You are practicing Container DevOps and building many container images using a Container Build Pipeline. You want to build an image for your application that is as small as possible, that will occupy a minimal amount of memory and also allow for fast startup. However you also don’t want to spend a lot of time and effort in constructing your image if at all possible.
How do you take best advantage of the layered approach of containers yet not end up with enormous images?
Containers derive a great part of their power from the layered approach of a container image. You can build new images from existing container images and thus leverage the work done by others. Images inherit from each other, which makes it possible to have all “Ubuntu” applications run from a standardized image, all “Java” applications run from an image derived from that standard, and only the application binary distribution is the final layer that makes the container run the resulting application-specific image.
The benefits of layering in this way are many:
- Basic layers only need to be vetted once for each version
- As a cloud server will locally cache layers (subject to disk usage policies), the basic layers for your applications are likely already on the machine when it is launched, and only the application-specific layer needs to be fetched.
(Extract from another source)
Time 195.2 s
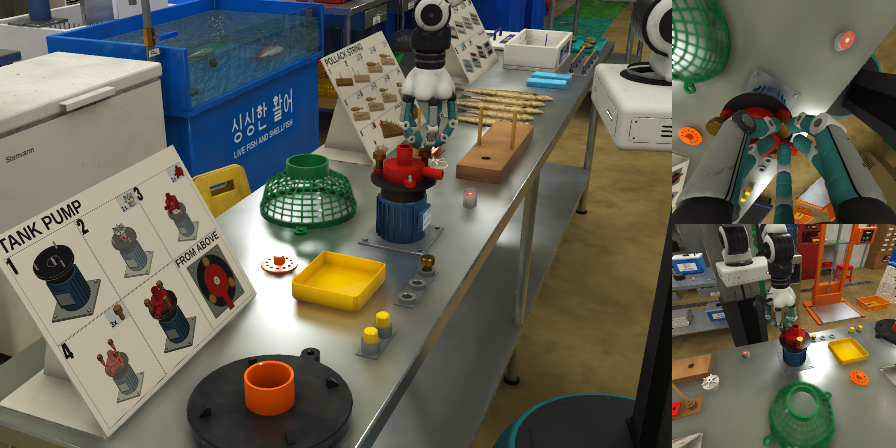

This speeds up upgrades and launches of new applications.
However, there are drawbacks around this as well; a lot of the drawbacks are similar to the drawbacks of deep class hierarchies in object oriented programming:
- As an application developer, you may not always know what exactly resides in the shared base layers
- As a maintained of a base layer, you may not know all the applications that use your layer and therefore triggering upgrades (for example after a security patch) becomes challenging
- The deeper the hierarchy, the more complex management and correct patching policies become.
Build images in layers by inheriting from other images but don’t go overboard with very deep hierarchies; staying with around three conceptual layers - an OS base layer, a runtime layer, and an application layer are often enough.
Containers run in a host environment. The container host consists of two conceptual layers:
- Linux kernel – The foundation between a computer’s hardware and Linux processes
- Container engine – Pulls and runs containers as managed processes in the Linux kernel
Then each container running on the container host consists of three conceptual layers:
- Linux libraries – OS functionality that the container needs in addition to the kernel
- Language runtime – The binaries for a runtime environment for a language such as Java, Node.js, etc.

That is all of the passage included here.